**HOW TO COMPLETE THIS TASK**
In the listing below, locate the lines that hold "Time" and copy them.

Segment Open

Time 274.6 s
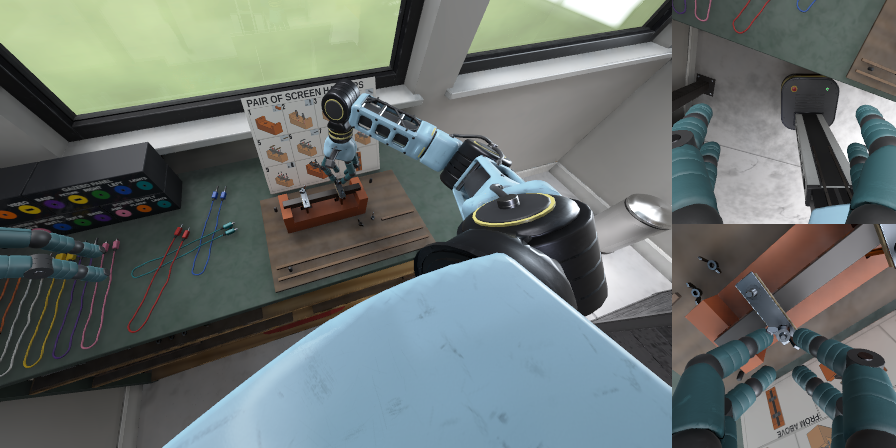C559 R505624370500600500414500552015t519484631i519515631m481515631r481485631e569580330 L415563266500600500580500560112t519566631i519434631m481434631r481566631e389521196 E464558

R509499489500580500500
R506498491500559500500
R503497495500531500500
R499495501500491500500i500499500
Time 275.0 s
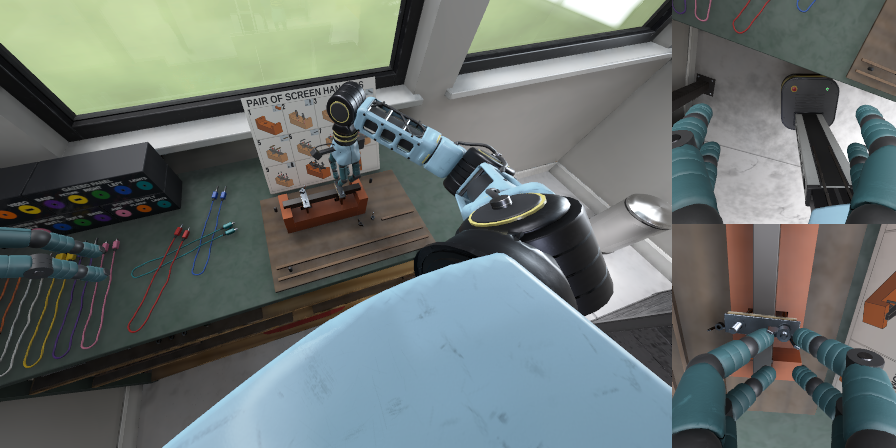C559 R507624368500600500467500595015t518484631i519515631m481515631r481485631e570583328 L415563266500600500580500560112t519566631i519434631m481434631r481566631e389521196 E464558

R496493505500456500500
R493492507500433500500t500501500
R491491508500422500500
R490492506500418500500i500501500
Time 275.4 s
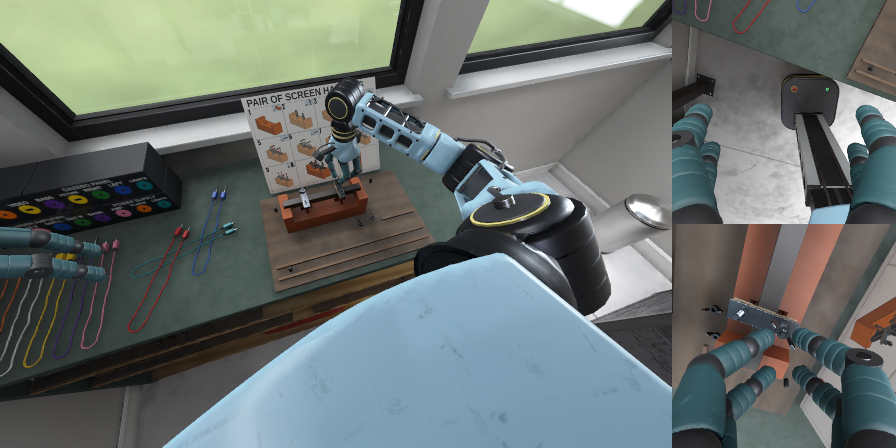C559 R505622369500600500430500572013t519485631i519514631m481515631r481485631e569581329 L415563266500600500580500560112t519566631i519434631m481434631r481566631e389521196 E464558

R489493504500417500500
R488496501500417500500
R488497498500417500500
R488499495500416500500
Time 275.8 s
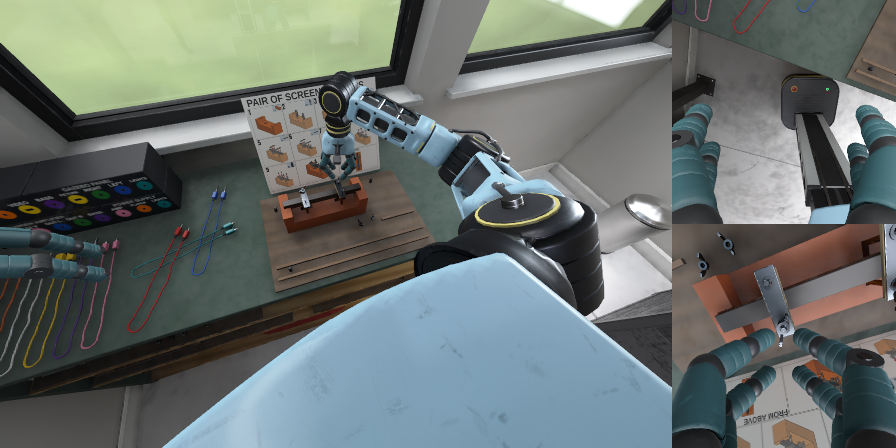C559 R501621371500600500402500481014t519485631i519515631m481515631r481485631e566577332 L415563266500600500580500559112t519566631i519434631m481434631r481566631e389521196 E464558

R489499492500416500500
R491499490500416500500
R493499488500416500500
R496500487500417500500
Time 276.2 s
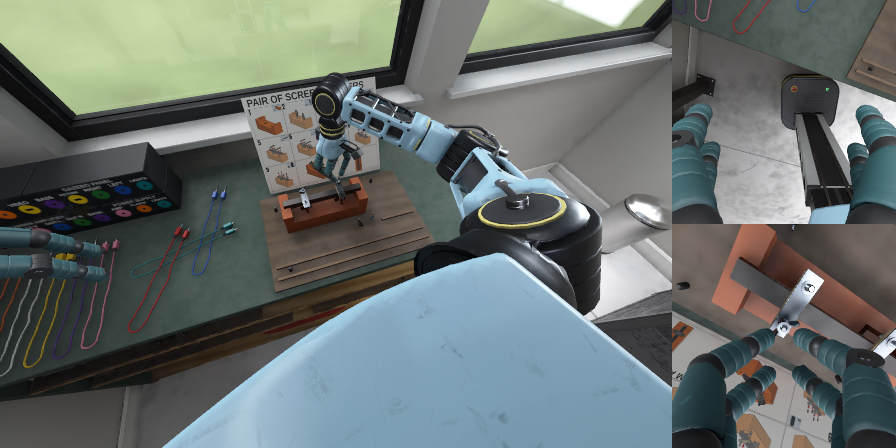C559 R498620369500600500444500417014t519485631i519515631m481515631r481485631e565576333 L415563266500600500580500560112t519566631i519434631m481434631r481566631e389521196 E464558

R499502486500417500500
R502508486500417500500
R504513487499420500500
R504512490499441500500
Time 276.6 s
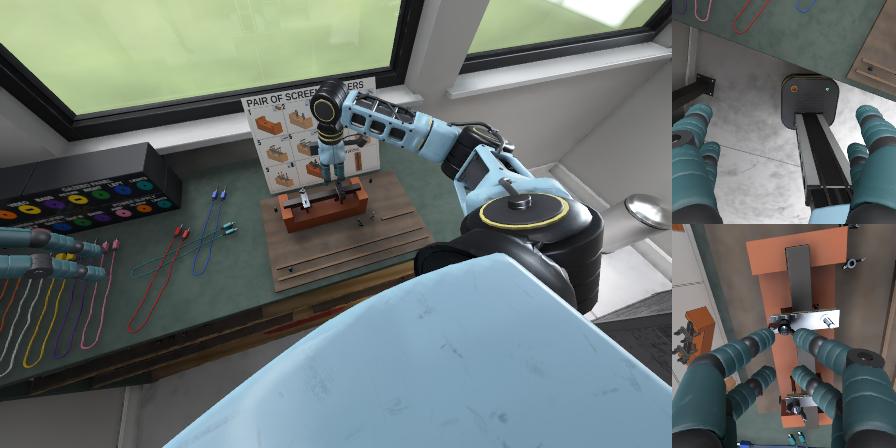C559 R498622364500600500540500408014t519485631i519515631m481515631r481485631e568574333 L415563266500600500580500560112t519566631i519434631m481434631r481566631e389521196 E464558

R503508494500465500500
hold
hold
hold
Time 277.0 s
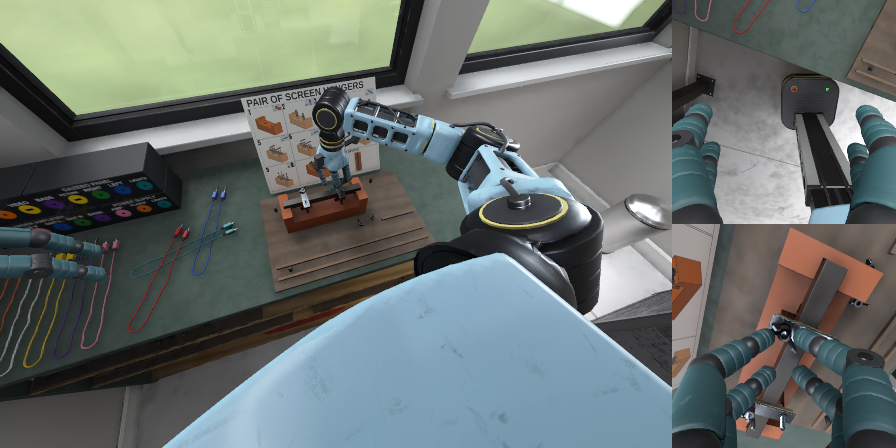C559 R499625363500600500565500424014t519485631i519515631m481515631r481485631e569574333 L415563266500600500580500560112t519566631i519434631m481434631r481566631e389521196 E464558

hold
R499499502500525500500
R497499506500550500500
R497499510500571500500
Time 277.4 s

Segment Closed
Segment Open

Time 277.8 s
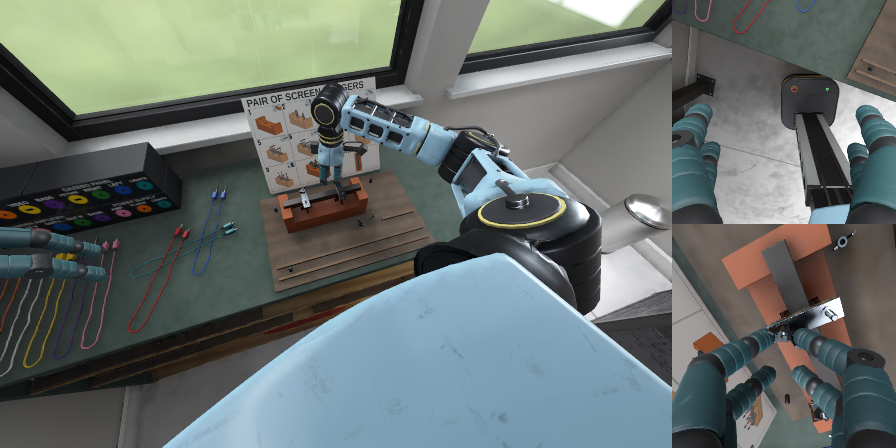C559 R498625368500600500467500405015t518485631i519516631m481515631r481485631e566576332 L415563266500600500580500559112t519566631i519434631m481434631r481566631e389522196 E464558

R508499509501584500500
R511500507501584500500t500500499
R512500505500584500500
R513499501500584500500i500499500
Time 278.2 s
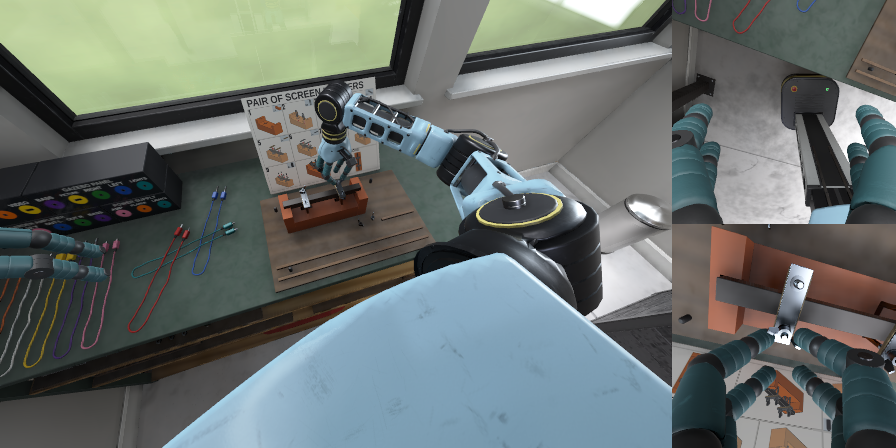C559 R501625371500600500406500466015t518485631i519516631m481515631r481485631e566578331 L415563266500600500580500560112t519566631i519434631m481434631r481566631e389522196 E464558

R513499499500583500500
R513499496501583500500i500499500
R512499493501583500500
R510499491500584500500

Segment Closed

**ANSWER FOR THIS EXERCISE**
Time 274.6 s
Time 275.0 s
Time 275.4 s
Time 275.8 s
Time 276.2 s
Time 276.6 s
Time 277.0 s
Time 277.4 s
Time 277.8 s
Time 278.2 s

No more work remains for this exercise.